Furthermore, Clause 3 gives the Treasury power to make transitional and savings provisions to prevent firms facing cliff edges from the deletion of a provision in the UK CRR. This will allow the Treasury to save, for example, permissions to modify capital requirements that have already been granted to firms under the CRR and avoids the need for firms to reapply for those permissions under the new PRA rules.
Amendment 24 would remove the requirement on the Treasury to ensure the PRA’s rules “adequately replace” revoked parts of the CRR. It would replace this requirement with ensuring that the rules “replicate or otherwise reflect” them. I understand that the intention of this amendment is to probe the degree of flexibility allowed by the current drafting. The intention is not for the new PRA rules to completely mirror the CRR provisions that they will replace. The PRA rules will update the CRR provisions they replace to achieve compliance with the revised Basel standards, and the language of “adequately replaced by” is intended to allow for this.
The wording in the Bill— “adequately replaced”—is also phrased to ensure that the rules are written in a language appropriately tailored to the PRA’s rulebook, which is specifically for the UK sector, and that the regime remains coherent. The amendment replaces this with the word “replicated”, which suggests that the language of the EU CRR is copied over exactly into the rulebook. This may not be the most suitable language for the UK’s rulebook and may prevent the PRA making the necessary changes to ensure compliance with the latest Basel standards.
In response to the noble Baroness, Lady Bowles, the EU—as I am sure she will recognise with her immense experience—is an outlier in the extent to which it specifies these matters in the equivalent of primary legislation. The approach taken in the Bill will bring us more into line with other major financial centres. This means that the EU is used to assessing rules set in the equivalent of regulator rules.

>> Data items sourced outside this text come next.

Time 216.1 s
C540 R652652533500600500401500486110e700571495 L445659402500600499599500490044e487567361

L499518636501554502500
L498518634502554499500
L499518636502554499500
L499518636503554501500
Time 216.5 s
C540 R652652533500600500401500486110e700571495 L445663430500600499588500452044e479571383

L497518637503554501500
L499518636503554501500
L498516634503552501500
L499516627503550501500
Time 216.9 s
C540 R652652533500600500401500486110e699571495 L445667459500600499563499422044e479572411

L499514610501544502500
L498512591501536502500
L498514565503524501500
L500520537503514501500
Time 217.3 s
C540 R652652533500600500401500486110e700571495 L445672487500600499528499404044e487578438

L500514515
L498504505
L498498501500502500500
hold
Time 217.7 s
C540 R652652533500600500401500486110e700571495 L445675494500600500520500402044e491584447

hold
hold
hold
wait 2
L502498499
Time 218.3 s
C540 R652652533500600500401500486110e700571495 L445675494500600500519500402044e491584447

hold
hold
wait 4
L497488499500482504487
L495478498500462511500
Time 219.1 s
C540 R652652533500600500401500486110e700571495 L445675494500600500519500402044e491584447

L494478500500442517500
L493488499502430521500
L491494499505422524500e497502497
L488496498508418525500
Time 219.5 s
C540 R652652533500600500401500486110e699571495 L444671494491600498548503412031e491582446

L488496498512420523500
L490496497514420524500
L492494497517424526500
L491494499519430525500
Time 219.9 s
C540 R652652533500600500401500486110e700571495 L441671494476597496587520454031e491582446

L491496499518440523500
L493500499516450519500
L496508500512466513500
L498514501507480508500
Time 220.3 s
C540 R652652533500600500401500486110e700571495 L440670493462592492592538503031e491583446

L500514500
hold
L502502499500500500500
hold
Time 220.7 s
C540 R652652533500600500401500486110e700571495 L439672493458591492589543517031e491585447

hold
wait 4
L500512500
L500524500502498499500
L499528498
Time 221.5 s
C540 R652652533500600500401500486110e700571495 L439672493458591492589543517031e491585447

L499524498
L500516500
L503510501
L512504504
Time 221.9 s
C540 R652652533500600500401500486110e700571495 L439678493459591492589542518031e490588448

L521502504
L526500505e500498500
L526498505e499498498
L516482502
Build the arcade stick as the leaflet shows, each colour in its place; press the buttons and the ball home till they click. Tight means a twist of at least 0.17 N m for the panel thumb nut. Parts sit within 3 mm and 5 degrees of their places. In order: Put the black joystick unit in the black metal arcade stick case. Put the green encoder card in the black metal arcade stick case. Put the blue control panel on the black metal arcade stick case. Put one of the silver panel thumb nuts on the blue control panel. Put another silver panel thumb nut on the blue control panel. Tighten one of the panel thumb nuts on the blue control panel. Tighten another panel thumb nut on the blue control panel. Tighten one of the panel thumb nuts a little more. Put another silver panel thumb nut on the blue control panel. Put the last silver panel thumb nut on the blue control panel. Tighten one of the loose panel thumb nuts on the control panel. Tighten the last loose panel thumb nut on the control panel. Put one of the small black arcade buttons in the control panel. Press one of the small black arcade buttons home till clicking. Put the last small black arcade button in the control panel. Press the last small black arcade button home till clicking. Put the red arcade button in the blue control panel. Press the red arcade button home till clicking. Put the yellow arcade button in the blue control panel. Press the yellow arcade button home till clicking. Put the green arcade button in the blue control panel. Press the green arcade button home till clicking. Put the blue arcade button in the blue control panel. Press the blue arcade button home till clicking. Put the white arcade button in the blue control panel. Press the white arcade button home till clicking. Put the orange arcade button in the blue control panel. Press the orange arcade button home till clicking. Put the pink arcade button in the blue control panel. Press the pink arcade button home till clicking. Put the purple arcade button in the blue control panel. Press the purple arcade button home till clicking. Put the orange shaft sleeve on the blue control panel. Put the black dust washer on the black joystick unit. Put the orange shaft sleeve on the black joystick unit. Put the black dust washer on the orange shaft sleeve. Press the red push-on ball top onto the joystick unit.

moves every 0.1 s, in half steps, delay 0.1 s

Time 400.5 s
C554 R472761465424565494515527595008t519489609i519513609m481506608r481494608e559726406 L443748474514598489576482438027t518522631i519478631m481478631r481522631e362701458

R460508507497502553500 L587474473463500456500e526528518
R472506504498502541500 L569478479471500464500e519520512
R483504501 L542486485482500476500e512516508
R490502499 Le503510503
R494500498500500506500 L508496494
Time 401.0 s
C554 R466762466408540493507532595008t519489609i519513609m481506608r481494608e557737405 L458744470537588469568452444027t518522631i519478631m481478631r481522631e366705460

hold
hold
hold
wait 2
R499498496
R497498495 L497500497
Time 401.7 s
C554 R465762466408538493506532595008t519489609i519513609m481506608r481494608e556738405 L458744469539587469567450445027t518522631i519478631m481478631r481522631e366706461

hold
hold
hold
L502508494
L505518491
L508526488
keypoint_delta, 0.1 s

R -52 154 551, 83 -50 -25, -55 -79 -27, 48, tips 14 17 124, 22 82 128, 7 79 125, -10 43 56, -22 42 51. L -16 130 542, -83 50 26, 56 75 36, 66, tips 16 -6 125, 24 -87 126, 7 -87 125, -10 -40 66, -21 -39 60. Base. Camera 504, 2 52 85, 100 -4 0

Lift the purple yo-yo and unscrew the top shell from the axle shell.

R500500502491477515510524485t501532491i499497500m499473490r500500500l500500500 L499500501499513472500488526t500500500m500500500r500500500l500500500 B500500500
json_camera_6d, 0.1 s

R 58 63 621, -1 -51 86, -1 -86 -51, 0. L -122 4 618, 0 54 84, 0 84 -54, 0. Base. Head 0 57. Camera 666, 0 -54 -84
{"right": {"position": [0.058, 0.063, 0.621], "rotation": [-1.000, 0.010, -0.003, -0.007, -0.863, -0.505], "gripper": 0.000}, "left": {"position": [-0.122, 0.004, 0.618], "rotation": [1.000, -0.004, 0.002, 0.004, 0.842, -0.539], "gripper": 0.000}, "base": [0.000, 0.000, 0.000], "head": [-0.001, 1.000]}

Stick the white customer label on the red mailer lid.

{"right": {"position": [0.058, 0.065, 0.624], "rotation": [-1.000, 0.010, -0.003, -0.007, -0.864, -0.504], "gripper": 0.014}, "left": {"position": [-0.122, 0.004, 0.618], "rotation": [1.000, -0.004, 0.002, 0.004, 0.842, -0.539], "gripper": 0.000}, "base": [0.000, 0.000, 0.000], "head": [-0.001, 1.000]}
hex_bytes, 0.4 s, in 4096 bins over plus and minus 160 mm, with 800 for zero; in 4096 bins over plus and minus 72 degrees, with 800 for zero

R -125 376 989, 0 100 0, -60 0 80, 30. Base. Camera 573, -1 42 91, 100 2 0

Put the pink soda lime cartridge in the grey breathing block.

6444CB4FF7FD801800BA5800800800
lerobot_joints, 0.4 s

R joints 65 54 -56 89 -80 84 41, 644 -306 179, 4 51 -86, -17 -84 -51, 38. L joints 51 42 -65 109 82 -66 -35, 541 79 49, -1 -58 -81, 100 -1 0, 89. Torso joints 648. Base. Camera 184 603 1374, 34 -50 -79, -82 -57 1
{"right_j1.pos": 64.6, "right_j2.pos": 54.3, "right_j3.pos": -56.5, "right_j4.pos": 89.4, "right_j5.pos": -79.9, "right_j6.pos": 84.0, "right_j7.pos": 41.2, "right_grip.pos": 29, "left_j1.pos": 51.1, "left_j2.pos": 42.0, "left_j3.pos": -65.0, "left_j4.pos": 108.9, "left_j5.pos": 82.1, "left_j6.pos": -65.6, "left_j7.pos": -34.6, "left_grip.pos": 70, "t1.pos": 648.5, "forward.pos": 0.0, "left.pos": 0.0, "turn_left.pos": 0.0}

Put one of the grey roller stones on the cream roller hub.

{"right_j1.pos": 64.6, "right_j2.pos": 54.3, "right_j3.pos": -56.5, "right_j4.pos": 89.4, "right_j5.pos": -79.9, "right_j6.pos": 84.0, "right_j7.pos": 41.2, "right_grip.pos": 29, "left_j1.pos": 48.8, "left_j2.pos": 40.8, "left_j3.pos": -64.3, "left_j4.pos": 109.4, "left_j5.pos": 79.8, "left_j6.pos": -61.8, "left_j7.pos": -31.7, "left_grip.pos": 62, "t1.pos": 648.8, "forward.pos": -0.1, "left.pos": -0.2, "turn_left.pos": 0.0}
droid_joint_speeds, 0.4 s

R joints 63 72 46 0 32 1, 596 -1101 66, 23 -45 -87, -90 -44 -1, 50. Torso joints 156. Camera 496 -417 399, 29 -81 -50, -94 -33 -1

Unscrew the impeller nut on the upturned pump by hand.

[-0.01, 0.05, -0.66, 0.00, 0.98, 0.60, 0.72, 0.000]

Amendment 25 would bind the Treasury into setting out why it thinks it is appropriate for the rules not to be replaced before laying the relevant regulations before Parliament. Clause 5 already provides for the PRA to prepare a document setting out whether its rules correspond to the revoked provision and, if so, how. The Government’s view is that that should be the primary document to explain why a CRR provision is not being replaced to provide a coherent explanation. If that document does not reflect a revocation where the CRR rule is not being replaced, this can be explained by the Treasury in the Explanatory Notes accompanying the statutory instrument revoking the rules. The amendment is therefore unnecessary, and I hope noble Lords will feel able not to press it.
I have received no requests to speak after the Minister, so I call the noble Lord, Lord Tunnicliffe.